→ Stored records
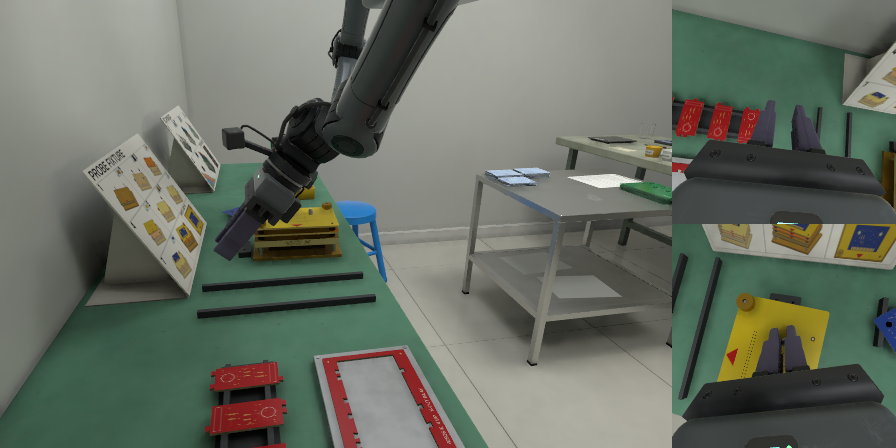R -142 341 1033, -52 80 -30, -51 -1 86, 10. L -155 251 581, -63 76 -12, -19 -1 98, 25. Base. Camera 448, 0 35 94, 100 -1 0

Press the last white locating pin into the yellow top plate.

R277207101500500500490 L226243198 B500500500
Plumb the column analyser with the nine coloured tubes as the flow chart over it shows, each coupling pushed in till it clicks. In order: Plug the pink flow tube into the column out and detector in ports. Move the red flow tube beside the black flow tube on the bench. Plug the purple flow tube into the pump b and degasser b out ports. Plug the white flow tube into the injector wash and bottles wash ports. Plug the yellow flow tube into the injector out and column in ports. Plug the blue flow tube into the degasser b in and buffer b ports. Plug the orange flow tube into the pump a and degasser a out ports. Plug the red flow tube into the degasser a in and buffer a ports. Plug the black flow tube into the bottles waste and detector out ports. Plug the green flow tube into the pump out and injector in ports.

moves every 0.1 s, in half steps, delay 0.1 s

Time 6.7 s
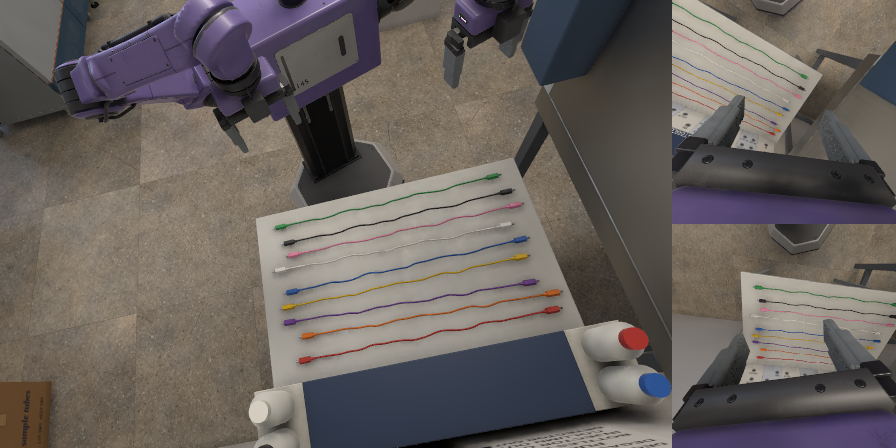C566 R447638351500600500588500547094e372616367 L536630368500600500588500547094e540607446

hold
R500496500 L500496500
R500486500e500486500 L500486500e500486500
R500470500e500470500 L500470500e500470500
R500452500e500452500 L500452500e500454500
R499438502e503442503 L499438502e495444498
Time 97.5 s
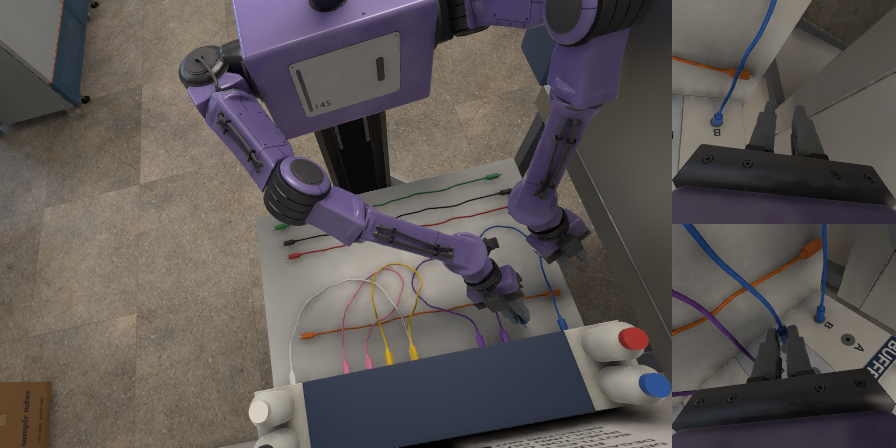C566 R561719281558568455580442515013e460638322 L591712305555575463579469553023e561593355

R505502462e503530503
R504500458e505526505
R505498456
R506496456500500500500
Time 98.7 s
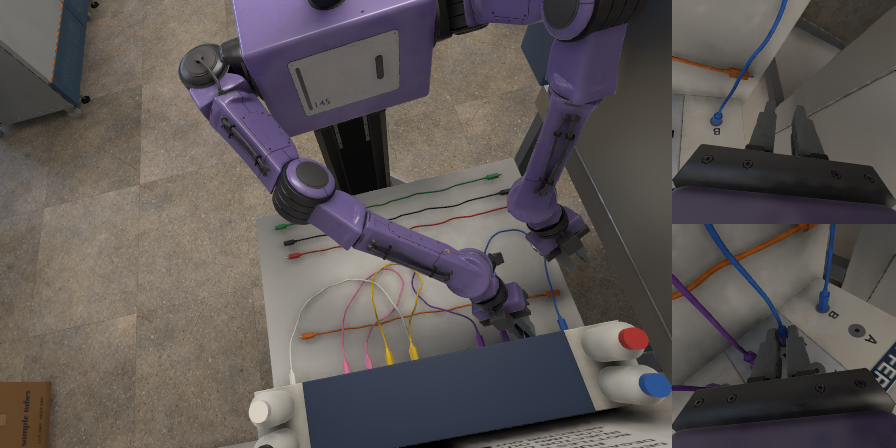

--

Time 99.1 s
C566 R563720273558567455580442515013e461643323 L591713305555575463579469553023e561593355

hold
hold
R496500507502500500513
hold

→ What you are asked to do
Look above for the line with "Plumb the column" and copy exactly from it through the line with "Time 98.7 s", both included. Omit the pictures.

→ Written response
Plumb the column analyser with the nine coloured tubes as the flow chart over it shows, each coupling pushed in till it clicks. In order: Plug the pink flow tube into the column out and detector in ports. Move the red flow tube beside the black flow tube on the bench. Plug the purple flow tube into the pump b and degasser b out ports. Plug the white flow tube into the injector wash and bottles wash ports. Plug the yellow flow tube into the injector out and column in ports. Plug the blue flow tube into the degasser b in and buffer b ports. Plug the orange flow tube into the pump a and degasser a out ports. Plug the red flow tube into the degasser a in and buffer a ports. Plug the black flow tube into the bottles waste and detector out ports. Plug the green flow tube into the pump out and injector in ports.

moves every 0.1 s, in half steps, delay 0.1 s

Time 6.7 s
C566 R447638351500600500588500547094e372616367 L536630368500600500588500547094e540607446

hold
R500496500 L500496500
R500486500e500486500 L500486500e500486500
R500470500e500470500 L500470500e500470500
R500452500e500452500 L500452500e500454500
R499438502e503442503 L499438502e495444498
Time 97.5 s
C566 R561719281558568455580442515013e460638322 L591712305555575463579469553023e561593355

R505502462e503530503
R504500458e505526505
R505498456
R506496456500500500500
Time 98.7 s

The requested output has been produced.